Dehydrated Culture Media



Code: CM0353

The Nordic Pharmacopoeia Board have recommended this medium, containing neutralising compounds and supplementary minerals, for sterility testing.

Typical Formula*




Yeast extract


Soya peptone




Sodium chloride


Dipotassium hydrogen phosphate


Sodium citrate






Sodium dithionite


Sodium thioglycollate




Magnesium sulphate .7H2O


Calcium chloride .2H2O


Cobalt sulphate .7H2O


Cupric sulphate .5H2O


Ferrous sulphate .7H2O


Zinc sulphate .7H2O


Manganese chloride .4H2O






pH 7.1 ± 0.2 @ 25°C

* Adjusted as required to meet performance standards

Suspend 40g in a solution composed of Tween 80 (polyethylene sorbitan mono-oleate) 3g: glycerol 5g and distilled water 1 litre. Bring to the boil to dissolve completely.
Distribute into tubes or bottles and sterilise by autoclaving at 121°C for 15 minutes.
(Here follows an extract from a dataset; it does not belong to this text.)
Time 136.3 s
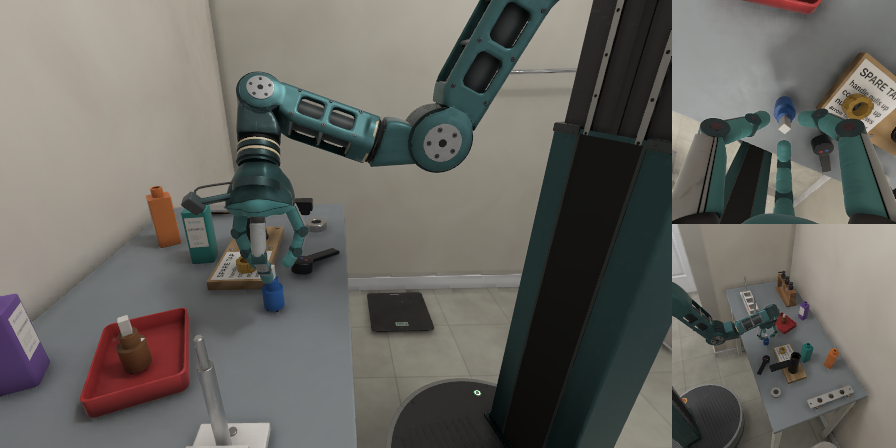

Dithionite-thioglycollate (HS-T) Broth was developed by Clausen in Oslo University and has been recommended for sterility testing by the Nordic Pharmacopoeia Board. The problems of sterility testing by selecting random samples is recognised by the Board and they refer to the process as the Microbial-Contamination Test. The standard microbial- contamination test is designed solely to establish that the number of non-sterile units, if any, in a batch is below a certain level.

The following description of the Standard Microbial-Contamination Test has been abridged from the detailed description published as an addendum in the Nordiska Farmakopenämnden.
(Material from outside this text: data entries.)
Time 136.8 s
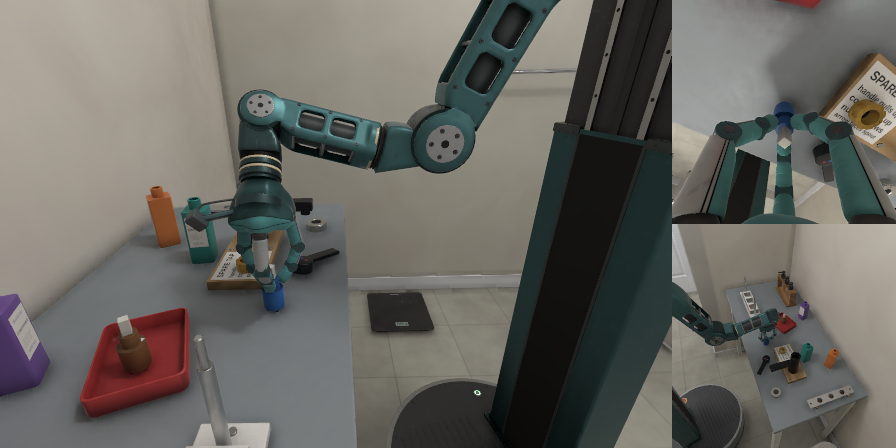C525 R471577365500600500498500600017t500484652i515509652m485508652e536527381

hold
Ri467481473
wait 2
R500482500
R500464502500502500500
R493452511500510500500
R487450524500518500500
The tests must be performed with all precautions taken to prevent laboratory contamination occurring more than once in every 100 tests. The use of laminar air-flow cabinets is recommended. Tests are to be made by qualified and experienced staff and the efficiency of the methods used must be checked at regular intervals.

A random sample of sufficient quantity to be representative of the whole bulk, should be examined.

Two methods of detecting non-sterile units may be used in the microbial-contamination test.

Membrane Filter Method
The test substance is dissolved or suspended in 200ml of 0.1% w/v sterile (pH 7.0-7.2) Peptone water CM0009 and immediately filtered through one or more membrane filters (average pore diameter 0.45µm or less).

Each filter is then washed three times, by passing 100ml volumes of peptone solution through the membrane.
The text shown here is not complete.